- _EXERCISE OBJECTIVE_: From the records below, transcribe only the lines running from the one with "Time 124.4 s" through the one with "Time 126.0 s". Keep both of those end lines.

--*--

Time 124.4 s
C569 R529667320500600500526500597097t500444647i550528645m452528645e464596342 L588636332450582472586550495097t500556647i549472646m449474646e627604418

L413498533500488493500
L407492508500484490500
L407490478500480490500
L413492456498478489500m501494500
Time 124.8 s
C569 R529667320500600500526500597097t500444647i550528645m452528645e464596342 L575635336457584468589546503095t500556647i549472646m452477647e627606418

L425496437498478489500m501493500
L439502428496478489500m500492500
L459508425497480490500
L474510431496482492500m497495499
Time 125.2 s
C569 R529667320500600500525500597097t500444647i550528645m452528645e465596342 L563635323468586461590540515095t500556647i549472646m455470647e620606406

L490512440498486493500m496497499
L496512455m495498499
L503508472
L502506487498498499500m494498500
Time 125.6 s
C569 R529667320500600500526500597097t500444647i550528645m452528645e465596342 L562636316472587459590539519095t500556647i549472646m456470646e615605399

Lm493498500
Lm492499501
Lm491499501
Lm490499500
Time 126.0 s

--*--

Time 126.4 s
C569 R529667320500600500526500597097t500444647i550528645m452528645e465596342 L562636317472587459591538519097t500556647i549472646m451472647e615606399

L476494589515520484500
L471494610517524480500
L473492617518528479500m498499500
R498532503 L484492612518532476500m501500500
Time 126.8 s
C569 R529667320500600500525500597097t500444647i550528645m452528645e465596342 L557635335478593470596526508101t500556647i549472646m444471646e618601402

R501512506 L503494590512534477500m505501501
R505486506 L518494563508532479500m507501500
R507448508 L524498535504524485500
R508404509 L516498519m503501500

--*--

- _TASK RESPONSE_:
Time 124.4 s
C569 R529667320500600500526500597097t500444647i550528645m452528645e464596342 L588636332450582472586550495097t500556647i549472646m449474646e627604418

L413498533500488493500
L407492508500484490500
L407490478500480490500
L413492456498478489500m501494500
Time 124.8 s
C569 R529667320500600500526500597097t500444647i550528645m452528645e464596342 L575635336457584468589546503095t500556647i549472646m452477647e627606418

L425496437498478489500m501493500
L439502428496478489500m500492500
L459508425497480490500
L474510431496482492500m497495499
Time 125.2 s
C569 R529667320500600500525500597097t500444647i550528645m452528645e465596342 L563635323468586461590540515095t500556647i549472646m455470647e620606406

L490512440498486493500m496497499
L496512455m495498499
L503508472
L502506487498498499500m494498500
Time 125.6 s
C569 R529667320500600500526500597097t500444647i550528645m452528645e465596342 L562636316472587459590539519095t500556647i549472646m456470646e615605399

Lm493498500
Lm492499501
Lm491499501
Lm490499500
Time 126.0 s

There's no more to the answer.